International career
- 1978–1985: Soviet Union / 46 / (10)

Managerial career
- 1994: FC Saturn Ramenskoye (assistant)
- 1996: FC Agro Chișinău (assistant)
- 1996–1997: Constructorul Chişinău (assistant)
- 2000: FC Chkalovets-Olimpik Novosibirsk
- 2001: DR Congo
- 2002: FC Mostransgaz Gazoprovod
- 2003: Torpedo-Metallurg Moscow (reserves assistant)
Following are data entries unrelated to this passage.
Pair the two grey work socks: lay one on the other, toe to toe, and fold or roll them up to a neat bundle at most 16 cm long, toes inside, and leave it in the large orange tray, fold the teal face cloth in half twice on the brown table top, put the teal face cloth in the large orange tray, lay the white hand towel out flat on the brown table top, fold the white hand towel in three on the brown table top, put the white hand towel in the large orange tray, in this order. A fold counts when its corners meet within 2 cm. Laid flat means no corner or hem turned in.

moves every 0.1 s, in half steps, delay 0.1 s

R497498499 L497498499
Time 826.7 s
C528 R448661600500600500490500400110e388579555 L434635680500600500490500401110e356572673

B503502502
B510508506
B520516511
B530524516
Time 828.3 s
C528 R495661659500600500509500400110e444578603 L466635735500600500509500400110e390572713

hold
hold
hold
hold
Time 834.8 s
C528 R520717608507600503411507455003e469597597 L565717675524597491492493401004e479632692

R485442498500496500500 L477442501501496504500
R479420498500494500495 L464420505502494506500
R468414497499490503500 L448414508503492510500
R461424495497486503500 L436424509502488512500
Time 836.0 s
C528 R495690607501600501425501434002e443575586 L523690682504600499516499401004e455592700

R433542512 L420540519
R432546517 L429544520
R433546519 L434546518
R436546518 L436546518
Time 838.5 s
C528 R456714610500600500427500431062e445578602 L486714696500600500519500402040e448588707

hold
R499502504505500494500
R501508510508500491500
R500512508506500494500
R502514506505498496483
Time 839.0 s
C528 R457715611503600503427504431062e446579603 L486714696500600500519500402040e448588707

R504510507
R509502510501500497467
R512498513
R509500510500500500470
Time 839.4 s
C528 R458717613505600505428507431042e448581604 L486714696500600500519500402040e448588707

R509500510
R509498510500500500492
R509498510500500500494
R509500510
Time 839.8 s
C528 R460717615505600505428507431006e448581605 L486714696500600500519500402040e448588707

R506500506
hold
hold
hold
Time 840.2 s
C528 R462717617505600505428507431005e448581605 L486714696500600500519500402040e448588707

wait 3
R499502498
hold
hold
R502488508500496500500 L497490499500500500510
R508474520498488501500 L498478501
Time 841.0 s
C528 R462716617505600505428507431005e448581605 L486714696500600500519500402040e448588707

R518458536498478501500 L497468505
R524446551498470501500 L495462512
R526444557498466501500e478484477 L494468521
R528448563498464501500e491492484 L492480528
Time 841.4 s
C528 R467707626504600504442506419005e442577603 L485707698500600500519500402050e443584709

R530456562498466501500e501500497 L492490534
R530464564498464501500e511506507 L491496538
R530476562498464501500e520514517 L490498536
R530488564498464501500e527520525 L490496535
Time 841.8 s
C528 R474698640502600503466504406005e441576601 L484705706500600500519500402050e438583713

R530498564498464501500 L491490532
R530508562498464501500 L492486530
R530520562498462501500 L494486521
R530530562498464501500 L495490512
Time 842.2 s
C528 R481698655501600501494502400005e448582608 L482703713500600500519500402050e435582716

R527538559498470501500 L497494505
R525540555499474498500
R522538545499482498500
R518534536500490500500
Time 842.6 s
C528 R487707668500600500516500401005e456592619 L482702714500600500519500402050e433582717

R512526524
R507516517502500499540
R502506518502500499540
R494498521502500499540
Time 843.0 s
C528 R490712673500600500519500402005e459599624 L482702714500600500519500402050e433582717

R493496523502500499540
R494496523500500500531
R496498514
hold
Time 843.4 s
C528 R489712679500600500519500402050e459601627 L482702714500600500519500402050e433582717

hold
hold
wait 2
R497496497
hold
= Yuri Gavrilov (footballer, born 1953) =

Russian footballer

Yuri Vasilyevich Gavrilov (Юрий Васильевич Гаврилов; born 3 May 1953 in Setun, Odintsovsky District, Moscow Oblast) is a Russian football manager and a former midfielder who played for Dynamo Moscow and Spartak Moscow.

He made 46 appearances for the Soviet Union national football team and scored 10 goals. He also competed for the Soviet Union at the 1980 Summer Olympics and the 1982 FIFA World Cup in Spain. His creative skills are immortalized by Konstantin Beskov's famous phrase "If you don't know what to do with the ball, pass it to Gavrilov". Yuri Gavrilov has his own football school in Moscow called SC Svyatogor.

== Career ==
Gavrilov's football career started in Iskra Moscow football school when he was 7. He was invited by school director who saw Yury playing with other kids on the Iskra stadium. When he was 19, Konstantin Beskov took him to Dinamo Moscow from Iskra amateur team. But there was an expensive number of quality players in 1970s Dinamo, and Gavrilov couldn't find a permanent place in Dinamo squad.

Gavrilov joined the Spartak Moscow in 1977 after he followed the Spartak coach Konstantin Beskov. The player who played as a winger in the Dynamo Moscow team was used as a playmaker in the new Spartak team by Beskov, becoming one of the best attacking midfielders in the SovietUnion.

While he made a lot of good passes, he scored a lot of goals as well. Gavrilov was Soviet Top League top goal-scorer twice, scored 140 times during his career.

During his professional career Gavrilov played also for the Finnish club Porin Pallotoverit and Moldovan club FC Agro Chişinău.

In 2001 Gavrilov took charge of the DR Congo national football team for one game. He coached DR Congo in the 2002 FIFA World Cup qualification match against Ivory Coast.

==Personal life==
His son Yuri Gavrilov also professional footballer.